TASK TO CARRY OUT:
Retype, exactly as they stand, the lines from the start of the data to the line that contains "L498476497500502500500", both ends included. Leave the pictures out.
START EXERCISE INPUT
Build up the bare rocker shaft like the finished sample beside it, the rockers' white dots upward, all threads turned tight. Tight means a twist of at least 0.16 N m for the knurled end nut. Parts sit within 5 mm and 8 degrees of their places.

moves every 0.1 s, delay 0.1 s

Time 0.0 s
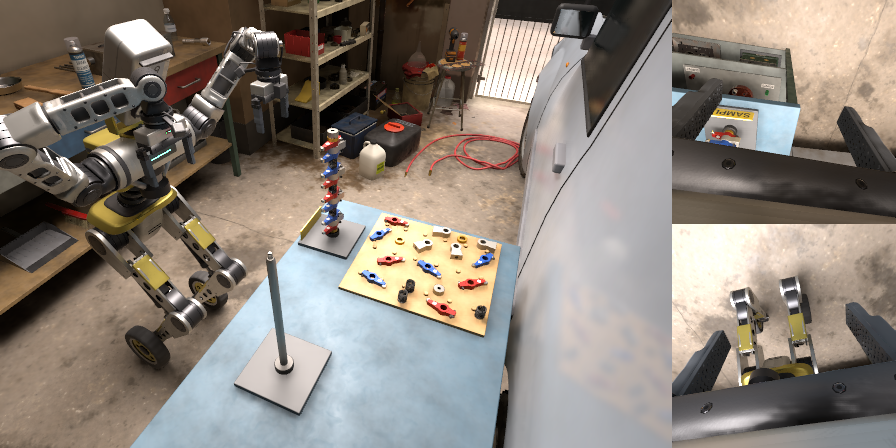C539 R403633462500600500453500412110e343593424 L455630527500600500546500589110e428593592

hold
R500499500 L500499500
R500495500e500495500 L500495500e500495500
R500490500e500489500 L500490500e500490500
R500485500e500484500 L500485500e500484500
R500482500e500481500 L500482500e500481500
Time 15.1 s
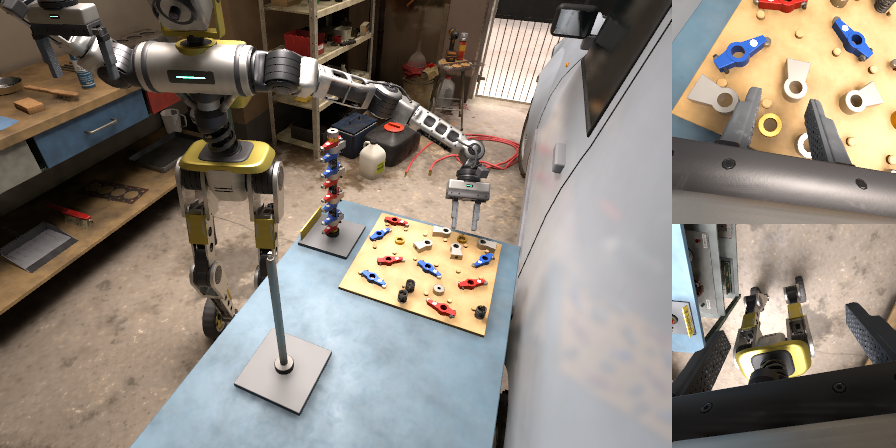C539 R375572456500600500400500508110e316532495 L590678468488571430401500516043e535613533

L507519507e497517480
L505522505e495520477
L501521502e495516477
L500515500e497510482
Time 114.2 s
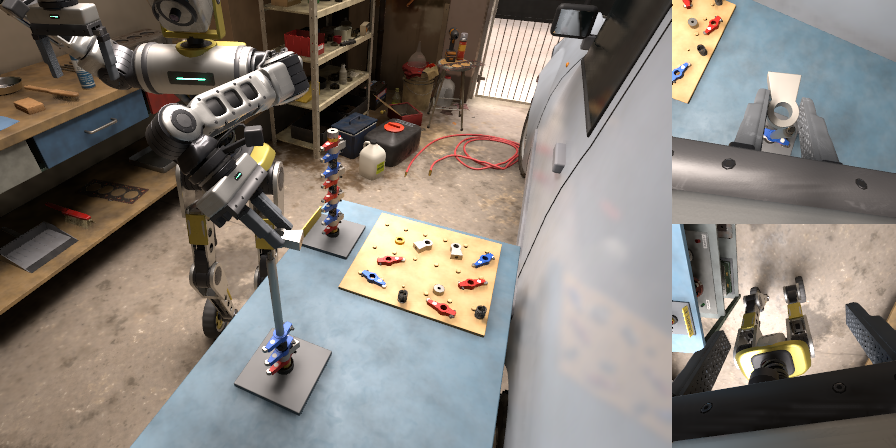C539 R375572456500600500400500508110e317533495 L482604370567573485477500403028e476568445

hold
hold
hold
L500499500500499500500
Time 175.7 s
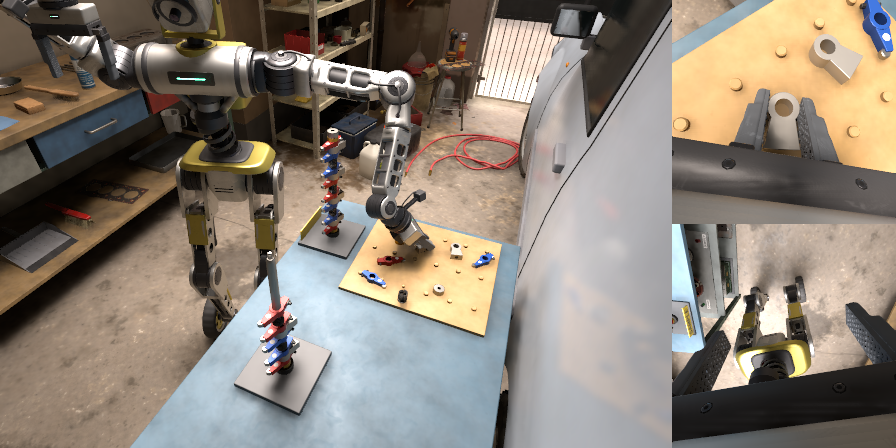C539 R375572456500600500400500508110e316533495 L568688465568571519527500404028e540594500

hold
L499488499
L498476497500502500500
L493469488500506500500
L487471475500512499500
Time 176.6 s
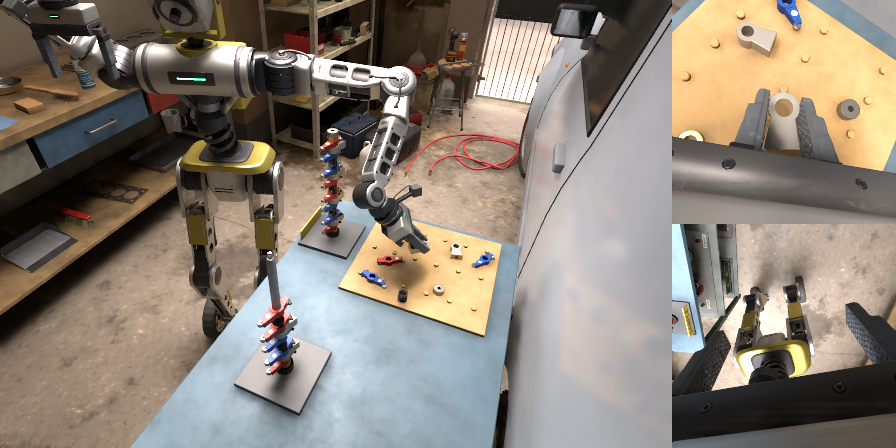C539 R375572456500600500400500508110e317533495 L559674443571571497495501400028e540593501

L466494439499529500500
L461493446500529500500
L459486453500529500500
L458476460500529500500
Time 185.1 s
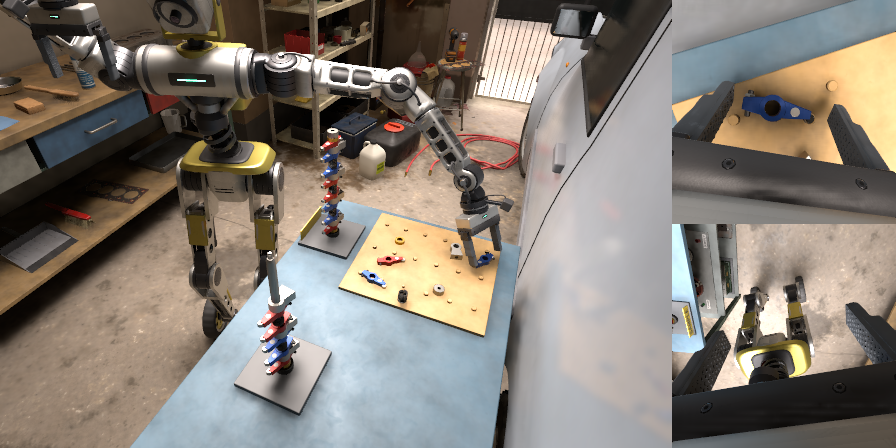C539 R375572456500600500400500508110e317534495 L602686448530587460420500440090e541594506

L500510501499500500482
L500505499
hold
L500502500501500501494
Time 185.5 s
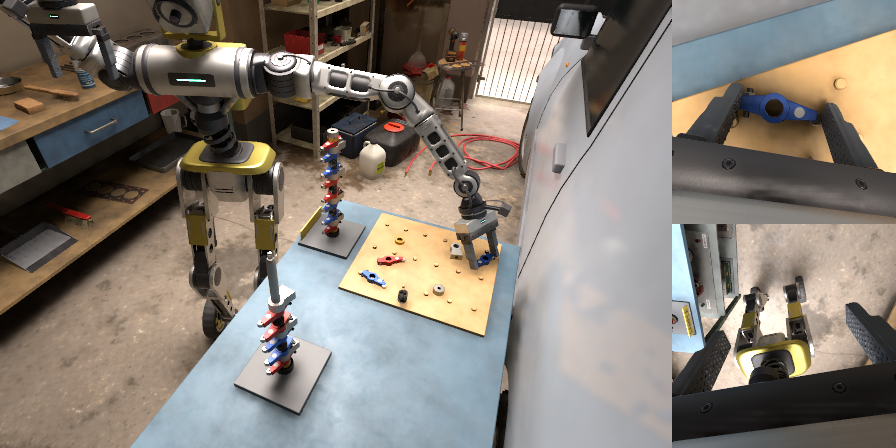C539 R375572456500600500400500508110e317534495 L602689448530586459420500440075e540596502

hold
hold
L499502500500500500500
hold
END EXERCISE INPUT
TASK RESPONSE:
Build up the bare rocker shaft like the finished sample beside it, the rockers' white dots upward, all threads turned tight. Tight means a twist of at least 0.16 N m for the knurled end nut. Parts sit within 5 mm and 8 degrees of their places.

moves every 0.1 s, delay 0.1 s

Time 0.0 s
C539 R403633462500600500453500412110e343593424 L455630527500600500546500589110e428593592

hold
R500499500 L500499500
R500495500e500495500 L500495500e500495500
R500490500e500489500 L500490500e500490500
R500485500e500484500 L500485500e500484500
R500482500e500481500 L500482500e500481500
Time 15.1 s
C539 R375572456500600500400500508110e316532495 L590678468488571430401500516043e535613533

L507519507e497517480
L505522505e495520477
L501521502e495516477
L500515500e497510482
Time 114.2 s
C539 R375572456500600500400500508110e317533495 L482604370567573485477500403028e476568445

hold
hold
hold
L500499500500499500500
Time 175.7 s
C539 R375572456500600500400500508110e316533495 L568688465568571519527500404028e540594500

hold
L499488499
L498476497500502500500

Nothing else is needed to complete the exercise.